3. Start at the very beginning
As well as consuming probiotic foods, it is important to include prebiotic foods. Prebiotics feed the growth of probiotic bacteria, helping to ensure that your population keeps growing as it should be. Excellent prebiotics are foods such as Jerusalem artichoke, onions, chicory and garlic. These are generally easy foods to include in your diet on either a seasonal or daily basis. Jerusalem artichoke certainly is another food experiencing a resurgence as an ‘ugly’ vegetable that is quite fashionable to cook with now. It makes a delicious gratin and works well sautéed.
4. Look for the silver lining
Your gut lining is as important as the contents of the gut itself. It has many functions, ensuring that the correct nutrient are absorbed as they should be and that anything that should not be absorbed into systemic circulation is kept out and passed through. The gut lining can become easily irritated, particularly if we eat the wrong foods. In addition, infections by certain bugs and parasites as well as repeated use of NSAIDs can cause holes in the lining of the gut. This allows bigger particles to pass to and through and can lead to inflammation in other parts of the body and ultimately to various inflammatory conditions. The best way of protecting your gut lining is to ensure you include plenty of essential fats in your diet. These are an important part of the gut mucosa and have a protective and anti-inflammatory role.
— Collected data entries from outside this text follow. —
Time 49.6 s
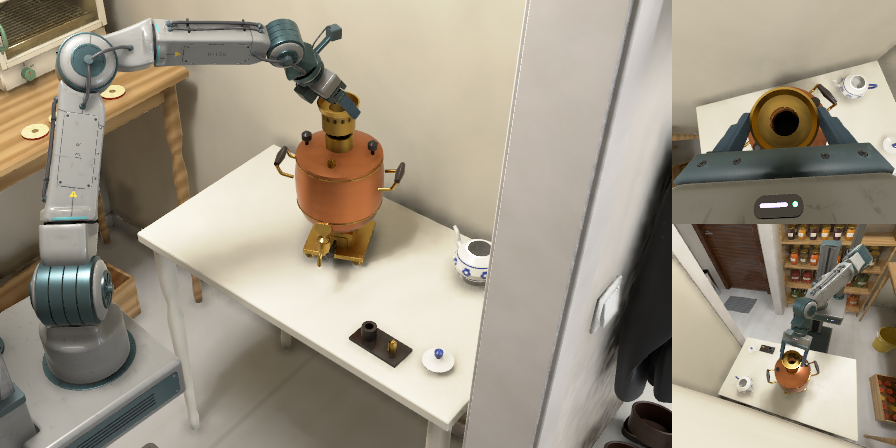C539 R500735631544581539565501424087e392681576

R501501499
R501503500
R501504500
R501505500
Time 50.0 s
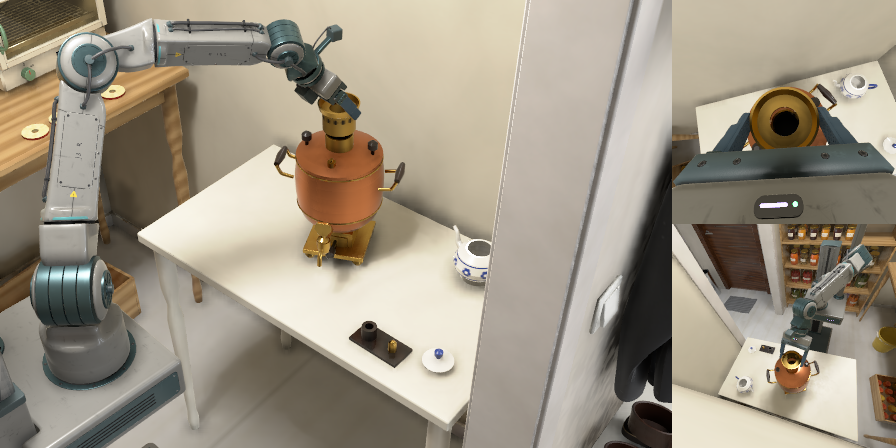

Gelatin is another ingredient that has a similar function. Again, an old fashioned food that is seeing a new lease of life, it is popular and important in almost equal measure. One of the best sources of gelatin is meat bones and by boiling them for as long as possible you can make a nutritious stock to use as a base for many dishes. I make mine in a slow cooker which is much easier because who has time to keep an eye on a pot of bones for 12 hours?!
5. Get dirty
We have become cleaner and more hygiene conscious as a society as the years have gone by, particularly in the western world. Antibiotic use has become so extensive that scientists now warn of potential super bugs that are resistant to all antibiotics. Several exist already with some quite scary implications if one allows oneself to dwell and over-think which is something that I never do…..! Antibiotics also kill off the beneficial bacteria in the gut, depleting our population and exposing us to potential problems. In fact, in some countries, doctors prescribe probiotics along with antibiotics, to ensure that a patient repopulates their gut after the course.
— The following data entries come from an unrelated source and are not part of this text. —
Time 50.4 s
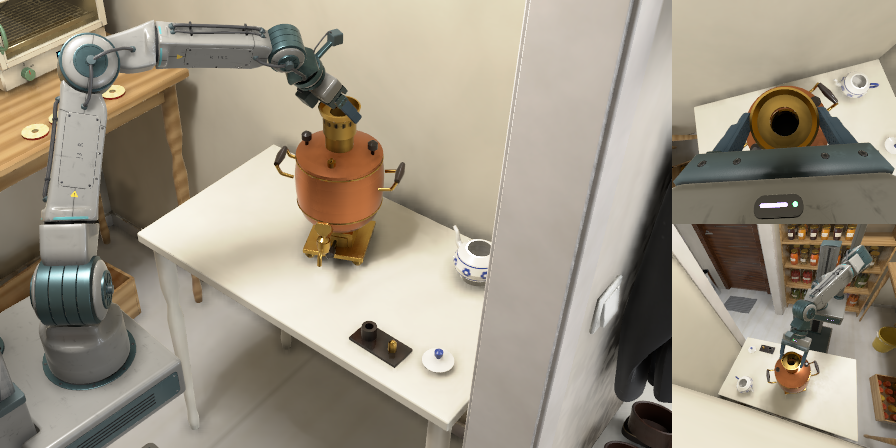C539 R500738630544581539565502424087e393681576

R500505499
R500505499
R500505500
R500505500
Antibacterial hand gels, sprays, wipes and cleaners all contribute to a world devoid of germs and bacteria, germs and bacteria that we need. A baby is born with a completely sterile gut and starts to populate the gut bacteria as it passes through the birth canal and then is breast fed by its mother. As it grows it touches everything, putting things in the mouth, playing in dirt, eating worms, everything to horrify its mother. The fact is, that this is important as it helps our body build up immunity and a good defence. We don’t want a sterile environment, either inside or outside the gut.